Quem é bobo e em que corte?
A assimilação entre corte de um soberano e tribunais é comum a várias línguas, entre elas, a nossa. Provém do tempo em que os Reis, no exercício do governo dos seus estados e senhorios, guardavam para eles, zelosamente, a prerrogativa de serem a última instância na administração da justiça.
A corte, como lugar onde se aplicava o Direito, foi uma realidade tão forte que os nossos monarcas, ao referir-se à Casa da Suplicação, lhe chamavam «a nossa corte», conforme rezam as antigas Ordenações do Reino. Essa ligação desfez-se e, no meio de nós, o termo corte, como equivalente a tribunal, apenas se manteve na Índia até mais tarde.
Respondendo à pergunta inicial, direi que a corte é o Tribunal Judicial de Ponta Delgada, o qual, à semelhança das cortes reais da Idade Média, conserva dentro dos seus muros um jogral conhecido como conde de Benavente.
As suas truanices não valem os anedotários clássicos vividos na barra dos tribunais, porque lhes falta a graça sadia que recheava aqueles. O que se vê é o ridículo tremendo a cobrir o bufão que as solta.
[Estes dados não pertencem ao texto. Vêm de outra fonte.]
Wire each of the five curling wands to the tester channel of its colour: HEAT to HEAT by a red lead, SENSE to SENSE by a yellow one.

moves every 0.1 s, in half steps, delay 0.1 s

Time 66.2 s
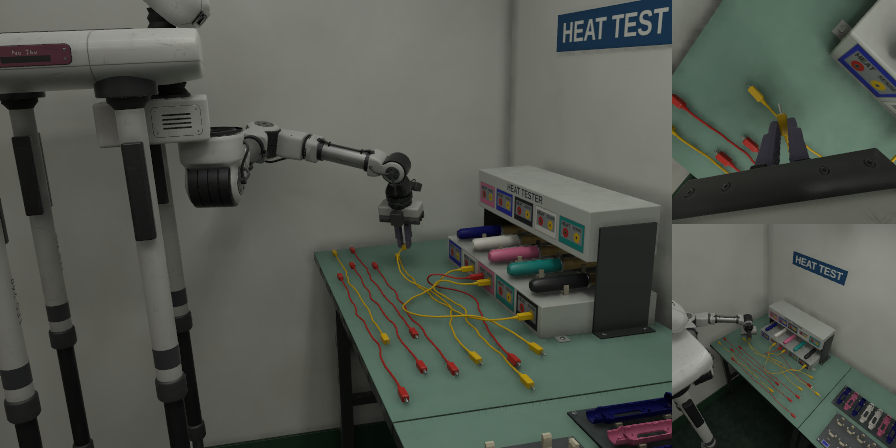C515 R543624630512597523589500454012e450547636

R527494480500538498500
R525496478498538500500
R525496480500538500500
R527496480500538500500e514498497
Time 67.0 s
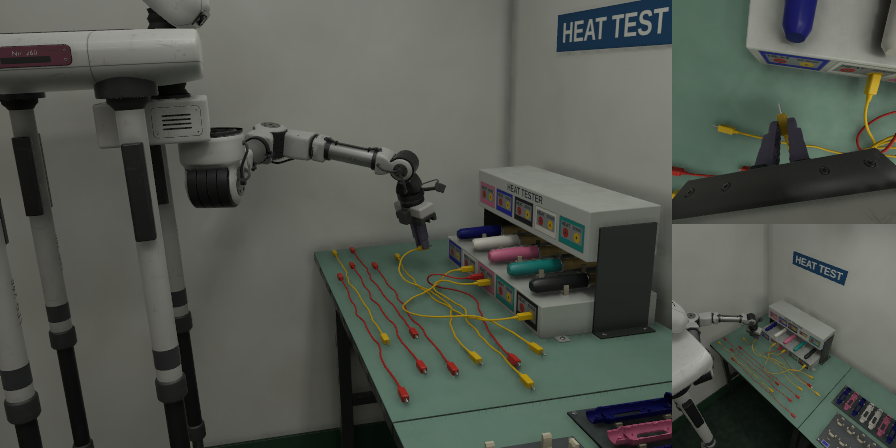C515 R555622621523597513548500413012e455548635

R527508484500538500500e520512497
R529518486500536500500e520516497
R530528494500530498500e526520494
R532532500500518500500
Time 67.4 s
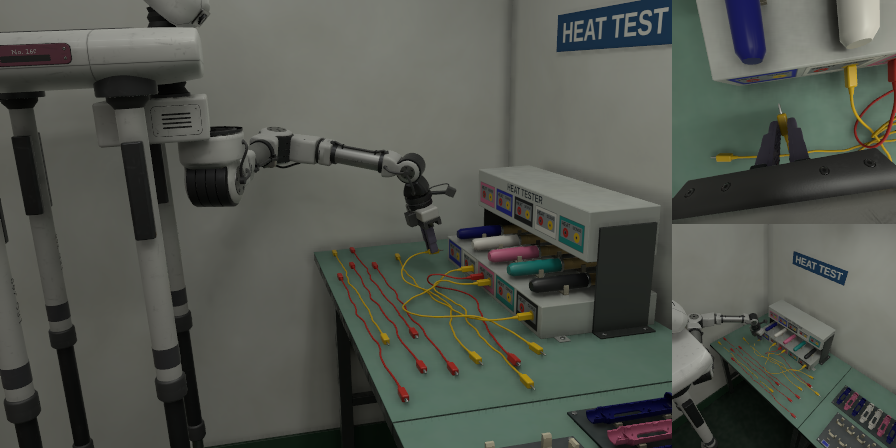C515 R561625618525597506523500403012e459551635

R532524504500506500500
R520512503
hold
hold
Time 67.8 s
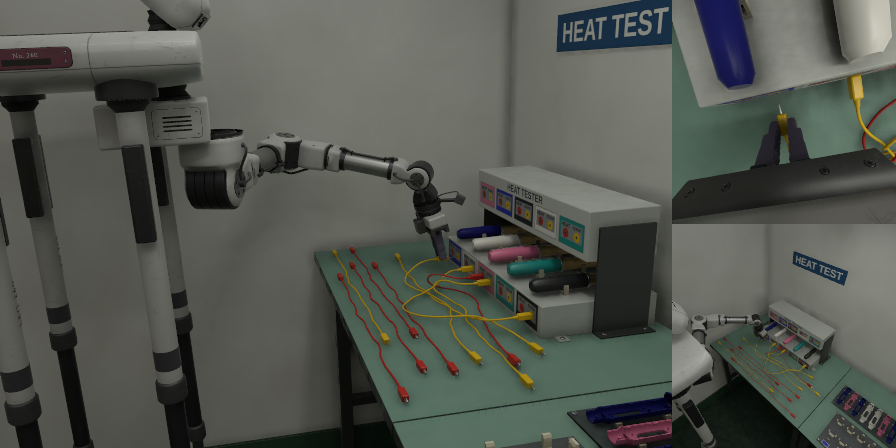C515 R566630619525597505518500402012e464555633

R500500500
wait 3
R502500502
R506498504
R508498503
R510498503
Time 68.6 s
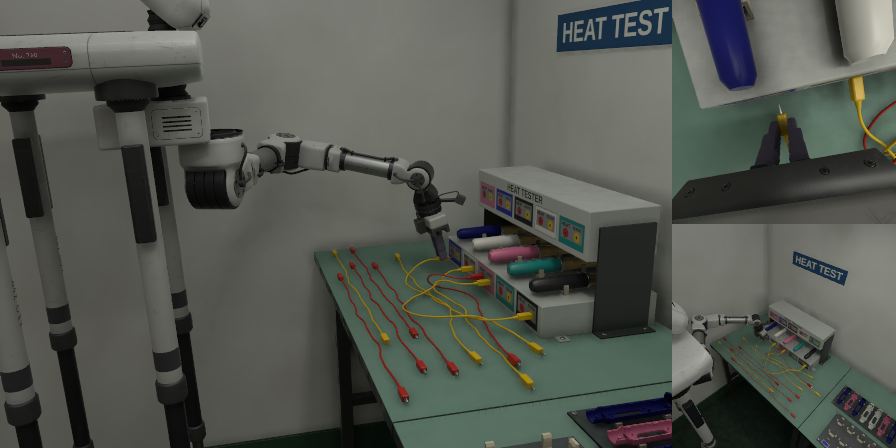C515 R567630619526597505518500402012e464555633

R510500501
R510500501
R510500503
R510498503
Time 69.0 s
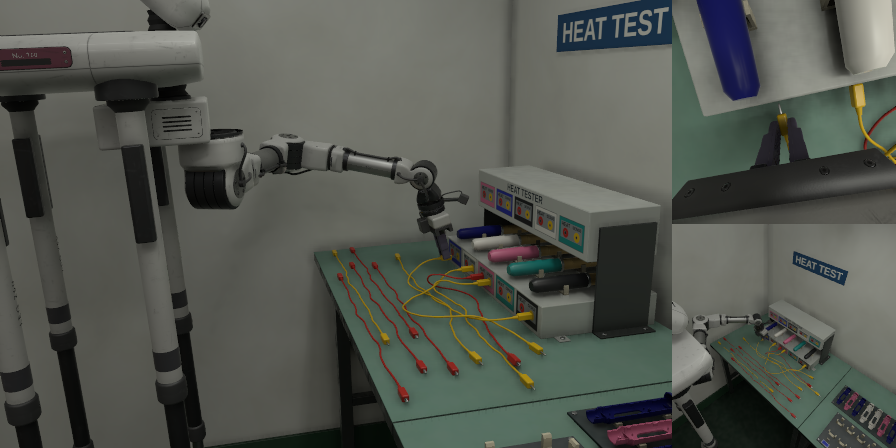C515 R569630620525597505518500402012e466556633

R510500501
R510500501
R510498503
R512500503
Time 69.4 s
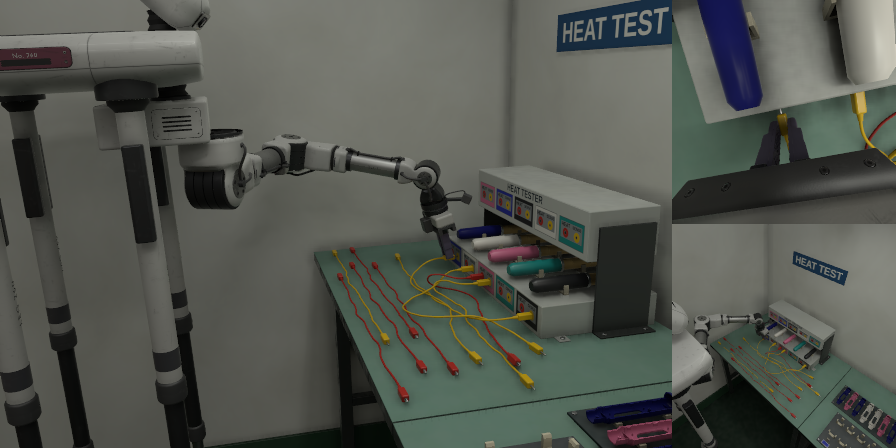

São infindáveis as suas chocarrices. E hão-de prosseguir enquanto ele, indolentemente, for arrastando a sua massa enorme pelas salas do pretório ilhéu. O bobo, entrajado nas roupagens de advogado, nem sabe Direito, nem se rala muito com isso. O que diz agrada à maioria da corte e isso basta-lhe. É um arlequim mal vestido, mas junto de alguns passa por sisudo.
Numa terra que foi berço de Frutuoso, discípulo de Soto nos claustros universitários de Salamanca, o qual pedia tempo para preparar as respostas às questões teológicas que o micaelense lhe colocava; a terra que deitou Bento de Góis, explorador e sábio, pois não se atravessa meia Ásia sem possuir largos conhecimentos científicos; a terra, enfim, onde nasceu e morreu Antero, o mestre genial do soneto, o artista da palavra que deslumbrou Michelet, a ponto de este dizer que Portugal continuava a ser um grande país vivo se lhe restassem quatro ou cinco homens como o autor das Odes Modernas, nessa formosíssima terra, a aura, que envolve o palhaço de meia-tigela, revolta e entristece porque é sinal indesmentível de impressionante declínio da cultura.
O elogio feito pelo historiador francês ao infeliz Antero terá sido mais um arroubo romântico de Michelet? Não sei. Do que estou certo é que a imagem de probidade e valia criada à volta deste conde de opereta, se não for uma acintosa mentira, é no mínimo um desgraçado equívoco.
13ABR08 (data originária)
Joaquim Maria Cymbron
Obs.: O bobo, no presente texto, é Carlos Melo Bento, várias vezes referido ao longo deste blogue, tendo recebido noutra peça a classificação que lhe cabe com maior propriedade. Sem esquecer mais esta!